I've been thinking of this. It's just fascinating to me to have a small device that you can converse with and knows almost everything.
Perfect for preppers / survivalists.
Store it in a faraday cage along with a solar generator.
It really doesn't. It doesn't even know what it knows and what it doesn't know. Without ways to check up on whether what it told you is true or not you may well end up in more trouble than where you were before.

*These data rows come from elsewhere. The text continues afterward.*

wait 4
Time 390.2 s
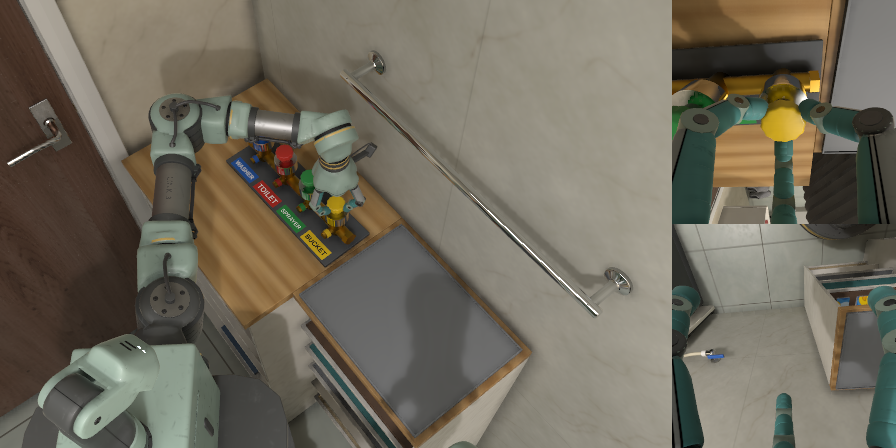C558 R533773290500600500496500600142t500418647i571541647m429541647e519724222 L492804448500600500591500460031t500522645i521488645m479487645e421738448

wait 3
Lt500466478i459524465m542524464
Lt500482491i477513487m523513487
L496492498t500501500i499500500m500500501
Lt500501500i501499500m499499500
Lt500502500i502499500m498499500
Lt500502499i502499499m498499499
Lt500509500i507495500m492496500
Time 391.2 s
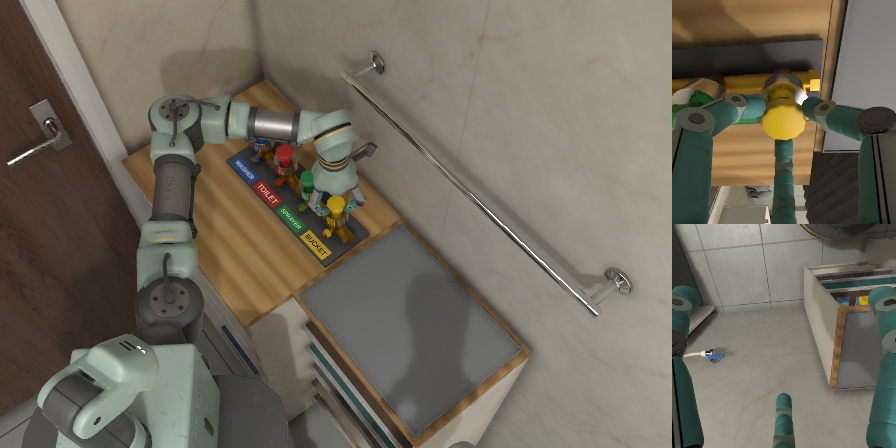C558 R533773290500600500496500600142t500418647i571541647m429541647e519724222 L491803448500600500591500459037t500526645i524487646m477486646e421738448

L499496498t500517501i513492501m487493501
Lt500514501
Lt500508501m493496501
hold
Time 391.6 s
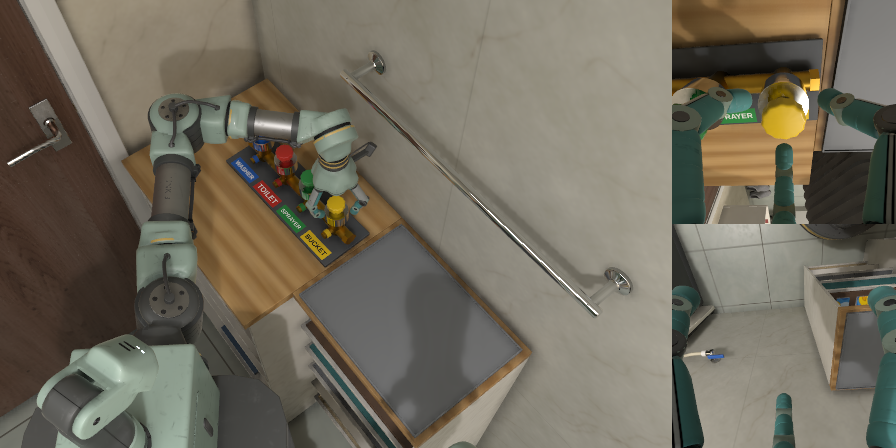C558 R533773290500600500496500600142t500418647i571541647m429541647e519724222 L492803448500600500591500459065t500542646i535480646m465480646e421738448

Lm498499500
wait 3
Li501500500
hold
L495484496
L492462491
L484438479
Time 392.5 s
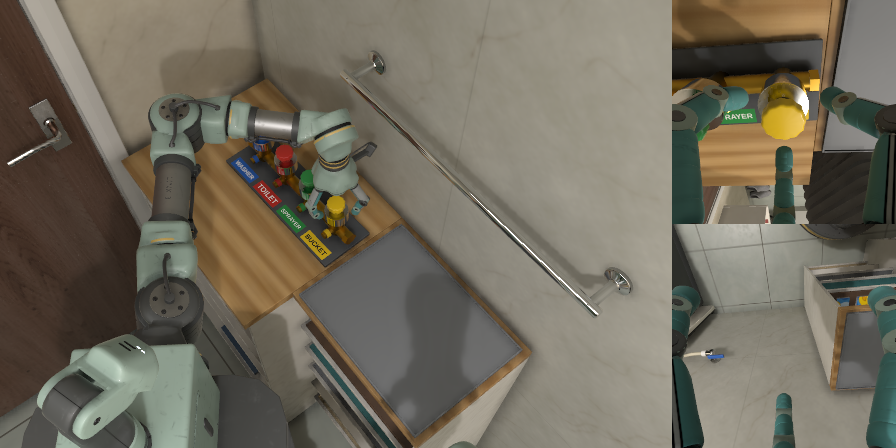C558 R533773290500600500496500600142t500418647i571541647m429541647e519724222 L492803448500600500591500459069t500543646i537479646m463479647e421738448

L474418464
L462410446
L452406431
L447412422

That would make a lot more sense. That way at least you have a chance to check up on the output, lest your first meal of 'Hedysarum alpinum' ends up being your last.
The key aspect to this being a good solution is actually building a corpus representing as much possible reference knowledge needed in scenario. The idea that the answer is Wikipedia way underestimates the scope.
The Wikipedia patch doesn’t make much sense to me.
What percent of the important questions being asked in this doomsday scenario actually have their answer in Wikipedia?
If 50% of the time you are left trusting raw LLaMa, then you don’t really have a decent solution.
I do appreciate the sentiment tho that future or finetuned LLMS might fit on an RPi or whatever, and be good enough.
I think the theory is that an LLM can integrate the knowledge of Wikipedia and become something greater than the sum of its parts by applying reasoning that is explained in one article to situations in other topics where the reasoning might not be so well explained. Then you can ask naive questions in new scenarios where you might not have the background knowledge (or simply the mental energy) to figure out a right answer to a situation on your own but it powers through for you. AFAIK current LLMs are not this abstract. If one type of reasoning is more often applied in one scenario and another type of reasoning is applied to another, they don't have any context beyond the words and they know what topics humans usually jump to from other given topics.
There was another paper out recently that adds to this: https://arxiv.org/pdf/2308.04430.pdf. Looks like a more flexible approach to document storage, and it outperforms retrieval in context.
They trained up their own LLM, but from the text it seems like it might be possible to use any LLaMA-style LM without retraining. Not sure though, need to give it a proper look.
It should provide links to the the source with the relevant content, to check the exact text:
> You'll need to wait 20-30 seconds (depending on your machine) while the LLM model consumes the prompt and prepares the answer. Once done, it will print the answer and the 4 sources it used as context from your documents
You will have noticed, in that first sentence, that it may not be practical, especially on an Orange Pi.
Yes, especially having fact checked output of LLMs would be a nice step in the right direction. Throwing out the hallucinated bits and keeping the good stuff would make LLMs a lot more applicable.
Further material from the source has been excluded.